Closed Jiehong closed 7 months ago
Thanks for creating the report. Could you provide the exact size of the .feature
file in mega bytes?
I had a quick look at the code, but I don't think there is much that can be done. The current implementation creates a String
using a StringBuilder
which means that we have a few copies of the file in memory. This could be made more efficient by writing to an OutputStream
instead.

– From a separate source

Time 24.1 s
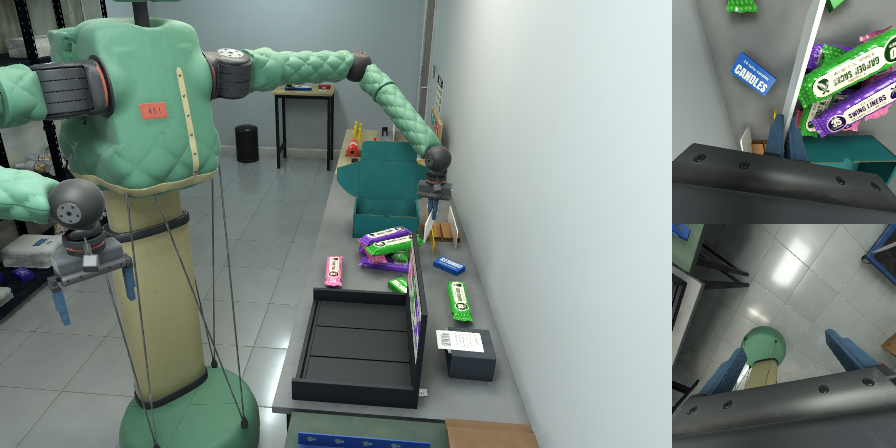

But then Spotless, would have to turn that OutputStream
into a String
anyway to do their comparison.
If you do have a better idea to solve this, please feel free to make a suggestion.
File size was 180kB, so not even in mega bytes.
Doesn't feel that big to me. In the end, we've found a workaround by extracing the 170K json into its own json file, and introducing it as a variable:
* def myData = read ("file:src/test/java/xxx/big_file.json")
This way gherkin does not need to try to format a "big" file.
Otherwise, I'm not quite sure how to better handle it.
(we tried passing -Xmx 2048m to the jvm.config options for maven, but it didn't help for some reasons.)
Ouch. That doesn't seem big indeed. At this point I'd attach the JVM console and have a look at where the memory goes.
Personally, at present, I don't have the time to dig deeper though. If you or someone else does have the time available it would be most welcome.
Dumping on OOM leads to some information (-Xmx64M):
Thread 'mvn-builder-xxx' with ID = 29
java.lang.OutOfMemoryError.<init>(OutOfMemoryError.java:48)
jdk.internal.misc.Unsafe.allocateUninitializedArray(Unsafe.java:1380)
java.lang.StringConcatHelper.newArray(StringConcatHelper.java:511)
java.lang.StringLatin1.replace(StringLatin1.java:362)
java.lang.String.replace(String.java:3100)
io.cucumber.gherkin.utils.pretty.PrettyHandlers.handleDocString(PrettyHandlers.java:71)
io.cucumber.gherkin.utils.pretty.PrettyHandlers.handleDocString(PrettyHandlers.java:30)
io.cucumber.gherkin.utils.WalkGherkinDocument.walkStep(WalkGherkinDocument.java:105)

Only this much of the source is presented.